With so much focus on the circuits themselves it'd be forgivable to assume that in Split/Second
the car most definitely isn't the star, but the game's selection of
vehicles certainly has a fair crack at stealing the show. Cars are split
into three loose categories – Muscle, Truck or Sports – and though
entirely fictional they're all utterly desirable.
They've a chunkiness about their look that translates into how they
drive – indeed, Split/Second's cars look and feel like Tonka Toys, with a
robustness that invites you to throw them about. Do so and a
satisfyingly solid handling model comes to the fore. Drifts are
initiated, as arcade racer tradition dictates, with a lift of the gas,
and once the back end is out Split/Second asks for more delicacy than
most in order to keep the car on the road.

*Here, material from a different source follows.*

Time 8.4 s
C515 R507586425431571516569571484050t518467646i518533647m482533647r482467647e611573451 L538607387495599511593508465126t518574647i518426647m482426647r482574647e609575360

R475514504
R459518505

As a racer, then, Split/Second brings more than its fair share of
new ideas, but it's still got one eye on the genre's rich past.
Multiplayer successfully recaptures the anarchic spirit of racers of
old, with Elimination and Survival available alongside the vanilla
racing. Eight players are supported online, although unfortunately with
the servers under-populated before release we were unable to put it
through its paces. Split-screen for two players, however, has proved
itself to be a blast (pun intended, thank you very much).
The Verdict
Split/Second is an explosive shot of distilled
arcade energy; it’s action that’s fuelled by the slick production of the
Hollywood a-list, and racing that’s infused with an infectious amount
of fun. Armed with nothing more than a handful of dynamite, developer
Black Rock has shook up the racing genre in much the same way that
Criterion did nearly nine years ago with the original Burnout.